Mr Way in his submission sought to distinguish the Palmpoint case and the other Tribunal cases referred to by the applicants. He said it was not a fair comparison to look at the Palmpoint decision and he stated that that decision referred to site agreements which had no provisions for market rent reviews, or may have antiquated or impractical mechanisms for managing market rent reviews.
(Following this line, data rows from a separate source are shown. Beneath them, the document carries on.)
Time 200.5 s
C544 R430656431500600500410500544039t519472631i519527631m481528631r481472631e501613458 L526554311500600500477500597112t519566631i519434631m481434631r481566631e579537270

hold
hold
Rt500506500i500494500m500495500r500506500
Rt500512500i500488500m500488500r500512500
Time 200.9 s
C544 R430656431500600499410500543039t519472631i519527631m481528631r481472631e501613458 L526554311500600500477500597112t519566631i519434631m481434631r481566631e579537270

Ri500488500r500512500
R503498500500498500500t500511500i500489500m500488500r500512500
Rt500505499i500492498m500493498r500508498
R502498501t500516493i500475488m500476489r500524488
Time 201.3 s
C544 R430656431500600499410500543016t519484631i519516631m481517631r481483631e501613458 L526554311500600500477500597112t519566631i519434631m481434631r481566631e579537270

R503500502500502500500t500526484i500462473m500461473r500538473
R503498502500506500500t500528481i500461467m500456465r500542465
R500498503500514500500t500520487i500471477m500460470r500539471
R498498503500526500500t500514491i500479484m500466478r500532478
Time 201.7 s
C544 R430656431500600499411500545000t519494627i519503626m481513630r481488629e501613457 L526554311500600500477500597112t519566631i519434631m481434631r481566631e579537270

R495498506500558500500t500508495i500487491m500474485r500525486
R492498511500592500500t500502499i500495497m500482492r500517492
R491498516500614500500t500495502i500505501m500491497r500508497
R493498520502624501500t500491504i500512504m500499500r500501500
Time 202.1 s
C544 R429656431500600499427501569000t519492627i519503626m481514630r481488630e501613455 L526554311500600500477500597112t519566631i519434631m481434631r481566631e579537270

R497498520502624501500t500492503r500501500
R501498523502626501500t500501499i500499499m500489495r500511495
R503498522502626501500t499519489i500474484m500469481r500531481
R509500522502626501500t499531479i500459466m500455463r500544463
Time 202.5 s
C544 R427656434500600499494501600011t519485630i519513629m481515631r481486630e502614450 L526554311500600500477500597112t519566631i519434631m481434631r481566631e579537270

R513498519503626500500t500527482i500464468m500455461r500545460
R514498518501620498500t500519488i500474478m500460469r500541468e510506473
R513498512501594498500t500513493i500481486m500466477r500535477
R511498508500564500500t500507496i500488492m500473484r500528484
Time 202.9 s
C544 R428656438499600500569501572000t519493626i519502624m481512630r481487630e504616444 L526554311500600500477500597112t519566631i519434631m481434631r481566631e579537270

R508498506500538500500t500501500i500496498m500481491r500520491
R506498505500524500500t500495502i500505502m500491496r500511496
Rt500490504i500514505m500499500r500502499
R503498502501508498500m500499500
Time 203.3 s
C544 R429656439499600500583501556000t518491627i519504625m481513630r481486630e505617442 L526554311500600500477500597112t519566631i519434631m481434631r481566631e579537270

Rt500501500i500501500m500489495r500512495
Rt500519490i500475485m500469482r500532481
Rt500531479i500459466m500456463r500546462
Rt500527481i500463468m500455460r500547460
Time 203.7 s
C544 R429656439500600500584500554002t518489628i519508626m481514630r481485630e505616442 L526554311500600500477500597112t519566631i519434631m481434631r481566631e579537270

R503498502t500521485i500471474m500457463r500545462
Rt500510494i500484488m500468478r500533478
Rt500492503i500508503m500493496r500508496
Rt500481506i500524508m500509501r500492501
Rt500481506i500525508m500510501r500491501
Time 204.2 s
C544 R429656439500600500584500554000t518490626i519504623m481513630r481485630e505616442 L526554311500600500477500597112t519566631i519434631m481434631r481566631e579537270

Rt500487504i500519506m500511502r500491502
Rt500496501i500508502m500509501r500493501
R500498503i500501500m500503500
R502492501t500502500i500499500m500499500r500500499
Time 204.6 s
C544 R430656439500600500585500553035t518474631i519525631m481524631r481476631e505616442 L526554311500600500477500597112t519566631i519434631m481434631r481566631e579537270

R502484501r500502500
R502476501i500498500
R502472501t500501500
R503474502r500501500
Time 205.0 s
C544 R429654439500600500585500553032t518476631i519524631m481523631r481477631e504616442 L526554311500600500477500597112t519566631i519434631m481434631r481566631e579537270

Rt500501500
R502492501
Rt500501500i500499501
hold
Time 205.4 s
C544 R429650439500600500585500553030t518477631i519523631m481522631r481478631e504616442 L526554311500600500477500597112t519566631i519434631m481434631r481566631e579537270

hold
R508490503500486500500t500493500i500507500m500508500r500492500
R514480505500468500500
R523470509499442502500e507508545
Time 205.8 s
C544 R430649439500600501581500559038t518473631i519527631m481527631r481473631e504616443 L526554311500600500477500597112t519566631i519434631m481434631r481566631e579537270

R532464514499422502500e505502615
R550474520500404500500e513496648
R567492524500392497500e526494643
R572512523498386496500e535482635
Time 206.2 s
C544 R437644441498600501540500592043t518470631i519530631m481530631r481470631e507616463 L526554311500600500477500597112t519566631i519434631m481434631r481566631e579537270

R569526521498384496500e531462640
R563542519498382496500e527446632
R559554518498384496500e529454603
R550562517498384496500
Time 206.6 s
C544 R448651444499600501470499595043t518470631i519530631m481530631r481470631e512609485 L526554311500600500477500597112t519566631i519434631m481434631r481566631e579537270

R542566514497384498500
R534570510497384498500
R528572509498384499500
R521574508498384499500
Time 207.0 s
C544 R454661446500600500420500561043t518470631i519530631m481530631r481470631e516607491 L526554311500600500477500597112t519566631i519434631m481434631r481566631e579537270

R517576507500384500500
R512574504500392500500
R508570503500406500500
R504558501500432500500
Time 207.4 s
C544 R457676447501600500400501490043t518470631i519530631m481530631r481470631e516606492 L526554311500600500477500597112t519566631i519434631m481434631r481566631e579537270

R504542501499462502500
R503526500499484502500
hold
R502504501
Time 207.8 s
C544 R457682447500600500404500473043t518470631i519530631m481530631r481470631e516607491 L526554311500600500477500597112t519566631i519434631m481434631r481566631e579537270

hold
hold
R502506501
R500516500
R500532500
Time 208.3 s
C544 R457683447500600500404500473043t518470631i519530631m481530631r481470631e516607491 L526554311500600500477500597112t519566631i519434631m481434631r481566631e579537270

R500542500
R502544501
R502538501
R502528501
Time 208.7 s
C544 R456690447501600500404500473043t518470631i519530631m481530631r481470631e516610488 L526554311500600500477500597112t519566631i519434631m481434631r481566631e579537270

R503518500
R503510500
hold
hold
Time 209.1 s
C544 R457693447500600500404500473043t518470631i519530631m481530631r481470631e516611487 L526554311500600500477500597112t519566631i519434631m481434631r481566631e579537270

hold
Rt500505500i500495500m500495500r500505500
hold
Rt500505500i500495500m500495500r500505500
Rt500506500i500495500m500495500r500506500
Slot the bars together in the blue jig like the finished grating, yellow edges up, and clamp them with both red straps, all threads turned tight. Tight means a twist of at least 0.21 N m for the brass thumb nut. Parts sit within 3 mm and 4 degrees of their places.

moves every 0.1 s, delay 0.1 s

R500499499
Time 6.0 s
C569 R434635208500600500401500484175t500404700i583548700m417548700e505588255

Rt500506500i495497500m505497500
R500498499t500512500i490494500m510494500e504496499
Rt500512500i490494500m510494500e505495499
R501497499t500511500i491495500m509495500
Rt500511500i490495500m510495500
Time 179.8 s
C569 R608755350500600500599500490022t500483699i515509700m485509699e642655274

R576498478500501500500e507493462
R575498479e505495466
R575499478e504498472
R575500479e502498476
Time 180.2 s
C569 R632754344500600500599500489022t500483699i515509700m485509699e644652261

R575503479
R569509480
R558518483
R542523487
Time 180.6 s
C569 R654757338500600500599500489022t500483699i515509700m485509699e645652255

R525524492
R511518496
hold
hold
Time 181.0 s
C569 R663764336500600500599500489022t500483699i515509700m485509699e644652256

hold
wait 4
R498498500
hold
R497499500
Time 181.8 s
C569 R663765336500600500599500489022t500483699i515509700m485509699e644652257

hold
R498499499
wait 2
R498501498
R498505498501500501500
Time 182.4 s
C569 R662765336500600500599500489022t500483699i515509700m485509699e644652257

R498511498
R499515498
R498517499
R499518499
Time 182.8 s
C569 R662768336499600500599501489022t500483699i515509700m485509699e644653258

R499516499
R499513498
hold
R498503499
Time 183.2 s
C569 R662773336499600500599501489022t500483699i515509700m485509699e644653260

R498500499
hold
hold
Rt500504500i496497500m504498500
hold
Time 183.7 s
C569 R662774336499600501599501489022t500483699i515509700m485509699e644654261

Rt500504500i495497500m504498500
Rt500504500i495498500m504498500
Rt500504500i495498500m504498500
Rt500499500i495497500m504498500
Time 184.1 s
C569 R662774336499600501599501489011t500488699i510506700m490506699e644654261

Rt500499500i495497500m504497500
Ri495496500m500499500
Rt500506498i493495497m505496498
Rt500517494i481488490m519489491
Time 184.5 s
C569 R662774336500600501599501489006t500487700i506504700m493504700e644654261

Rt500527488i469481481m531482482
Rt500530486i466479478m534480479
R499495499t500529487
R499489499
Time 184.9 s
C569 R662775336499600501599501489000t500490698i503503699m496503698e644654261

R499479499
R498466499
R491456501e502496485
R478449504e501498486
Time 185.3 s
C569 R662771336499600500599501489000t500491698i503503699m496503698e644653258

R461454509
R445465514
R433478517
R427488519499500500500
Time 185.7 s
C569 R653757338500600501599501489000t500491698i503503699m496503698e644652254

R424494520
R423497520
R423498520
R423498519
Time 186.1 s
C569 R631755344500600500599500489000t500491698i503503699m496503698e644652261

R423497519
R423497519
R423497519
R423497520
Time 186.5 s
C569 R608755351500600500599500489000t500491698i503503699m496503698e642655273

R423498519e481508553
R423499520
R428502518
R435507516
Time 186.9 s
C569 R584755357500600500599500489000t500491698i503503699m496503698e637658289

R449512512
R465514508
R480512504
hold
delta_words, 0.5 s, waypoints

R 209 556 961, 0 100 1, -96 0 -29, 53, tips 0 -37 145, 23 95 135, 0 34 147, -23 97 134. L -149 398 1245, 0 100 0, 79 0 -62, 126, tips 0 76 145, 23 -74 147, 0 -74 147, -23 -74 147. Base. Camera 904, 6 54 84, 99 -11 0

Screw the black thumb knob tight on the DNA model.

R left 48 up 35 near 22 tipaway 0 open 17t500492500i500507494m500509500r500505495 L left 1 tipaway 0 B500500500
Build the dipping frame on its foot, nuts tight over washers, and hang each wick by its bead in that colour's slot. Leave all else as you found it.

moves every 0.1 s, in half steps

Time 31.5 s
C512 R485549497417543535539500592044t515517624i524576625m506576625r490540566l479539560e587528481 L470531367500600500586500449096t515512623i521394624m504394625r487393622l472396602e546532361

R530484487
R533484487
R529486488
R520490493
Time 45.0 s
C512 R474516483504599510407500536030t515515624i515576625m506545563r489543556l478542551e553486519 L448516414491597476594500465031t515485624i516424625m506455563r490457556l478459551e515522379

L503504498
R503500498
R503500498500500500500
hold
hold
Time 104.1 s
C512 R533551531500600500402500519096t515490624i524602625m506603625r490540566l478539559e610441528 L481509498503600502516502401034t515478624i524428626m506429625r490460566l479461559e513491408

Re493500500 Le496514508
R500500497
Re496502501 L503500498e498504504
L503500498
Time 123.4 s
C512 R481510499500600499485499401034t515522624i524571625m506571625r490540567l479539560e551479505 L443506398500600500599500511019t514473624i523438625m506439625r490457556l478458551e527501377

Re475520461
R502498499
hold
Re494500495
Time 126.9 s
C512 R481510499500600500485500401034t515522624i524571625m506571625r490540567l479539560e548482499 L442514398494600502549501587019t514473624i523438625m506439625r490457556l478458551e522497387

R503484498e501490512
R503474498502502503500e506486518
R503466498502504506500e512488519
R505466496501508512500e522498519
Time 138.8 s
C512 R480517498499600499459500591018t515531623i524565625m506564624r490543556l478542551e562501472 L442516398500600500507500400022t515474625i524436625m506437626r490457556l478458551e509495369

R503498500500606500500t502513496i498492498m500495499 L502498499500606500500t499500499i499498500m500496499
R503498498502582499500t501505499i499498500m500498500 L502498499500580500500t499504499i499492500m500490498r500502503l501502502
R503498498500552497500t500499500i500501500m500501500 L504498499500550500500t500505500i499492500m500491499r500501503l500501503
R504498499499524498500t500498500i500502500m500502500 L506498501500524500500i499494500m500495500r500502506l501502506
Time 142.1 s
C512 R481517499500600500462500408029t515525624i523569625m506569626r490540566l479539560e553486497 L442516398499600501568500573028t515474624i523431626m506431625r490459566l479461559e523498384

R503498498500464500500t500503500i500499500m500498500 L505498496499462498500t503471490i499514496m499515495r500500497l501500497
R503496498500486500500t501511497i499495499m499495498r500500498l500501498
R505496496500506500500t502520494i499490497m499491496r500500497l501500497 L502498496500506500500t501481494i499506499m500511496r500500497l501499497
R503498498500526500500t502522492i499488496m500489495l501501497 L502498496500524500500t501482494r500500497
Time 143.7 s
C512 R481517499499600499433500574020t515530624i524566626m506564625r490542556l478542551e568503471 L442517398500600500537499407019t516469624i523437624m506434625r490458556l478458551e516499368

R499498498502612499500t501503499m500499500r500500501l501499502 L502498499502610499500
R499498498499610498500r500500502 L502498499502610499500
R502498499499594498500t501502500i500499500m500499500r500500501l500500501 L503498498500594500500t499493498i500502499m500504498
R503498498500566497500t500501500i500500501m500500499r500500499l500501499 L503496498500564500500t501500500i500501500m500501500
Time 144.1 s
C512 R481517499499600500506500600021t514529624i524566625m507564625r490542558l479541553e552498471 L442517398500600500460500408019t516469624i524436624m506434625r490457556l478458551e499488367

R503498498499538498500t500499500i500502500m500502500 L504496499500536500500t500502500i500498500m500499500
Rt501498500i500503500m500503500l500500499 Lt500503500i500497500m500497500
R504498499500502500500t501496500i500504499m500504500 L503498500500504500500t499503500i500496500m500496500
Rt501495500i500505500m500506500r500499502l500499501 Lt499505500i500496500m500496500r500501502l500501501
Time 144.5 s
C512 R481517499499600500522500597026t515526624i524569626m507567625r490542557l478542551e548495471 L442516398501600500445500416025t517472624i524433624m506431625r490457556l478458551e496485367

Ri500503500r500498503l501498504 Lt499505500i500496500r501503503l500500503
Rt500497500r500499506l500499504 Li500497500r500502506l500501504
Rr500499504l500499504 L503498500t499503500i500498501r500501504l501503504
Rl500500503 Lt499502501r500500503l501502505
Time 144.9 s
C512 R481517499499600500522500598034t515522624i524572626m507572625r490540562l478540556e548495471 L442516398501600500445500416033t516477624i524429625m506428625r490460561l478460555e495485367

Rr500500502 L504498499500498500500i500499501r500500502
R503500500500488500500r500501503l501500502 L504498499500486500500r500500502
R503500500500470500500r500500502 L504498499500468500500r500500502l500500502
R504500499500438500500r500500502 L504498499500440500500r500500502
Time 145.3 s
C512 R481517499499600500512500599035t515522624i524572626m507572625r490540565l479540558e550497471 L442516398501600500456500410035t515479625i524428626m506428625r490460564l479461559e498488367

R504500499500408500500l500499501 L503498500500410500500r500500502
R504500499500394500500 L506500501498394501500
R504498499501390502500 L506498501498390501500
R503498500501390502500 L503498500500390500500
He also sought to draw comparisons between the percentages of site agreements in the cases cited by Mr Puljich as having market review provisions as compared to the percentage of site agreements which had provision for market reviews in the present case.
Mr Way further submitted that the Act was specific in stating what s.69 and s.71 covers and pointed out that the interpretation put on s.71 in the Palmpoint case meant that the park owner could change the terms of agreement at will and that people entering into the agreement would not know that the park owner could change them.
Findings
As requested by Mr Way (who is not a lawyer) I have examined the Palmpoint case carefully to see if it is applicable to the present case and I have also examined the Tribunal cases referred to by the applicant.
After having made that examination, I have come to the clear conclusion that the Palmpoint decision does decide the issue raised by the respondents and that decision is binding upon me. I do not consider that the decision depends in any way upon the proportions of site agreements which contain market review clauses; His Honour’s reference to antiquated or impractical mechanisms for managing market rent reviews was simply by way of giving an example supporting his conclusion and his decision was not dependent upon any site agreements in fact being antiquated or having impractical mechanisms.
His Honour in paragraph 17 of his decision made a finding that s.69 “provides for park owners who seek to increase the site rent pursuant to a site agreement that contains provisions for increasing the site rent, whereas s.71 is a provision which enables park owners to seek to increase site rent either outside the terms of any such site rent increase provision, but also covers the unlikely event of a park owner seeking to increase site rent either where no written site agreement exists, or where there is a written agreement but it does not contain a site rent increase provision. His Honour had previously in his decision referred to the situation that the Act itself mandated that all site agreements include provisions as to how and when the site rent may be varied, and that therefore it would be absurd to interpret s.71 as only applying to park owners who were in breach of mandatory provisions of the Act in s.25.
I have already made the finding that the proposed increase of site rent to $134.00 per week is not excessive and if it is further necessary to do so, I also find that the increase is fair and equitable. I find that the issuing of the Notices of increase in site rent pursuant to s.71 of the Act which were served on each of the respondents on or about 19 February 2010 are valid. The applicants were entitled pursuant to s.71 to serve those notices.
Accordingly, I order that the applicant’s proposed increase in site rent to $134.00 per week in respect of each of the respondents is confirmed.
The applicants have flagged an intention to seek costs if the decision should be in their favour. Accordingly, I give leave to the applicants to provide to the Tribunal written submissions on costs within fourteen (14) days of notification of this decision; and I give leave to the respondents to provide written submissions to the Tribunal with respect to costs within seven (7) days after delivery to them to the applicant’s written submissions with respect to costs (if any).